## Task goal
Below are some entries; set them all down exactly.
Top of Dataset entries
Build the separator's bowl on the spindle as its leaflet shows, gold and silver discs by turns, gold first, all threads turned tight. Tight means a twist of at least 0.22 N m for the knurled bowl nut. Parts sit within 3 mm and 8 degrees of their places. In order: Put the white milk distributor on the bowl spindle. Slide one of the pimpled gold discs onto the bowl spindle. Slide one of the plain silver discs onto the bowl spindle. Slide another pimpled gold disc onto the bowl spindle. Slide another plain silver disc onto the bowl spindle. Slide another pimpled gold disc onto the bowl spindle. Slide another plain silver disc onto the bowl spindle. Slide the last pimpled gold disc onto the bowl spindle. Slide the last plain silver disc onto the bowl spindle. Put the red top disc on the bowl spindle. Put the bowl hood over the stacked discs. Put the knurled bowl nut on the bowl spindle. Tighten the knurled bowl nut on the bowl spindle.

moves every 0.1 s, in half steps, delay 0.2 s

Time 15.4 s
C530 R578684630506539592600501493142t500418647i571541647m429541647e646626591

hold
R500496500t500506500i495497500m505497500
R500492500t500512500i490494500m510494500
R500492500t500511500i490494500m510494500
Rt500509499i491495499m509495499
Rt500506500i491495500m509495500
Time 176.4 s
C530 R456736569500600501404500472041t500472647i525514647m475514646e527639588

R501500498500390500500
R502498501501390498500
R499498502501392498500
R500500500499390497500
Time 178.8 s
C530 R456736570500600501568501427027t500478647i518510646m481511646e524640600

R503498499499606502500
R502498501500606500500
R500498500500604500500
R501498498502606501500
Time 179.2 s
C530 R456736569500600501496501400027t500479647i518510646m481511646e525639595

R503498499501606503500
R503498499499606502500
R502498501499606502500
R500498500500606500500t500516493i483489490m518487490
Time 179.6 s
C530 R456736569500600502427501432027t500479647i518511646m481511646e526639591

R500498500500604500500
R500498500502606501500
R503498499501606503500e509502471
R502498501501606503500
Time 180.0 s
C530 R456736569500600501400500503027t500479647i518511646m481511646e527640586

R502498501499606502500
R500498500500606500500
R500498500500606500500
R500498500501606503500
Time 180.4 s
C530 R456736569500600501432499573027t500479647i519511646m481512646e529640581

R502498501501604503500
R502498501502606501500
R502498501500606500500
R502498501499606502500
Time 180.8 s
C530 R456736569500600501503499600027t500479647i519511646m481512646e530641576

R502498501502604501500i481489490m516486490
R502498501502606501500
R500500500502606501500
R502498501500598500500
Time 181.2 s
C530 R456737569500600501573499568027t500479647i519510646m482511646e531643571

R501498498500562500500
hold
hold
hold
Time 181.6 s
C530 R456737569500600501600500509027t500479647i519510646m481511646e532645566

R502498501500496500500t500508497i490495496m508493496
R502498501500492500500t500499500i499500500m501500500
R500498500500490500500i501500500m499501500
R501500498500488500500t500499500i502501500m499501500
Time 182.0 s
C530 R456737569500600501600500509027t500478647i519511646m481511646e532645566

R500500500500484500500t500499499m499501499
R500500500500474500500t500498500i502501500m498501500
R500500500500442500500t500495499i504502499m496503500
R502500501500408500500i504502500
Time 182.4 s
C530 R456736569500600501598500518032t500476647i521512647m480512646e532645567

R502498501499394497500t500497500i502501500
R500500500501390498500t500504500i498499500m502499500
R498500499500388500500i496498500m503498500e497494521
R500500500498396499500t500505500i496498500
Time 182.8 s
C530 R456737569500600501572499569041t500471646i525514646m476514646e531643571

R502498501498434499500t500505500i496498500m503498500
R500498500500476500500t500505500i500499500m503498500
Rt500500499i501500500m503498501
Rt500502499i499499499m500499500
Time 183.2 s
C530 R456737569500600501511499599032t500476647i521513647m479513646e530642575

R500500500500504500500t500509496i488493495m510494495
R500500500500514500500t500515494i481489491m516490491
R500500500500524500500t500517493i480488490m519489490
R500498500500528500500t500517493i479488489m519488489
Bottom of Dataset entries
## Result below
Build the separator's bowl on the spindle as its leaflet shows, gold and silver discs by turns, gold first, all threads turned tight. Tight means a twist of at least 0.22 N m for the knurled bowl nut. Parts sit within 3 mm and 8 degrees of their places. In order: Put the white milk distributor on the bowl spindle. Slide one of the pimpled gold discs onto the bowl spindle. Slide one of the plain silver discs onto the bowl spindle. Slide another pimpled gold disc onto the bowl spindle. Slide another plain silver disc onto the bowl spindle. Slide another pimpled gold disc onto the bowl spindle. Slide another plain silver disc onto the bowl spindle. Slide the last pimpled gold disc onto the bowl spindle. Slide the last plain silver disc onto the bowl spindle. Put the red top disc on the bowl spindle. Put the bowl hood over the stacked discs. Put the knurled bowl nut on the bowl spindle. Tighten the knurled bowl nut on the bowl spindle.

moves every 0.1 s, in half steps, delay 0.2 s

Time 15.4 s
C530 R578684630506539592600501493142t500418647i571541647m429541647e646626591

hold
R500496500t500506500i495497500m505497500
R500492500t500512500i490494500m510494500
R500492500t500511500i490494500m510494500
Rt500509499i491495499m509495499
Rt500506500i491495500m509495500
Time 176.4 s
C530 R456736569500600501404500472041t500472647i525514647m475514646e527639588

R501500498500390500500
R502498501501390498500
R499498502501392498500
R500500500499390497500
Time 178.8 s
C530 R456736570500600501568501427027t500478647i518510646m481511646e524640600

R503498499499606502500
R502498501500606500500
R500498500500604500500
R501498498502606501500
Time 179.2 s
C530 R456736569500600501496501400027t500479647i518510646m481511646e525639595

R503498499501606503500
R503498499499606502500
R502498501499606502500
R500498500500606500500t500516493i483489490m518487490
Time 179.6 s
C530 R456736569500600502427501432027t500479647i518511646m481511646e526639591

R500498500500604500500
R500498500502606501500
R503498499501606503500e509502471
R502498501501606503500
Time 180.0 s
C530 R456736569500600501400500503027t500479647i518511646m481511646e527640586

R502498501499606502500
R500498500500606500500
R500498500500606500500
R500498500501606503500
Time 180.4 s
C530 R456736569500600501432499573027t500479647i519511646m481512646e529640581

R502498501501604503500
R502498501502606501500
R502498501500606500500
R502498501499606502500
Time 180.8 s
C530 R456736569500600501503499600027t500479647i519511646m481512646e530641576

R502498501502604501500i481489490m516486490
R502498501502606501500
R500500500502606501500
R502498501500598500500
Time 181.2 s
C530 R456737569500600501573499568027t500479647i519510646m482511646e531643571

R501498498500562500500
hold
hold
hold
Time 181.6 s
C530 R456737569500600501600500509027t500479647i519510646m481511646e532645566

R502498501500496500500t500508497i490495496m508493496
R502498501500492500500t500499500i499500500m501500500
R500498500500490500500i501500500m499501500
R501500498500488500500t500499500i502501500m499501500
Time 182.0 s
C530 R456737569500600501600500509027t500478647i519511646m481511646e532645566

R500500500500484500500t500499499m499501499
R500500500500474500500t500498500i502501500m498501500
R500500500500442500500t500495499i504502499m496503500
R502500501500408500500i504502500
Time 182.4 s
C530 R456736569500600501598500518032t500476647i521512647m480512646e532645567

R502498501499394497500t500497500i502501500
R500500500501390498500t500504500i498499500m502499500
R498500499500388500500i496498500m503498500e497494521
R500500500498396499500t500505500i496498500
Time 182.8 s
C530 R456737569500600501572499569041t500471646i525514646m476514646e531643571

R502498501498434499500t500505500i496498500m503498500
R500498500500476500500t500505500i500499500m503498500
Rt500500499i501500500m503498501
Rt500502499i499499499m500499500
Time 183.2 s
C530 R456737569500600501511499599032t500476647i521513647m479513646e530642575

R500500500500504500500t500509496i488493495m510494495
R500500500500514500500t500515494i481489491m516490491
R500500500500524500500t500517493i480488490m519489490
R500498500500528500500t500517493i479488489m519488489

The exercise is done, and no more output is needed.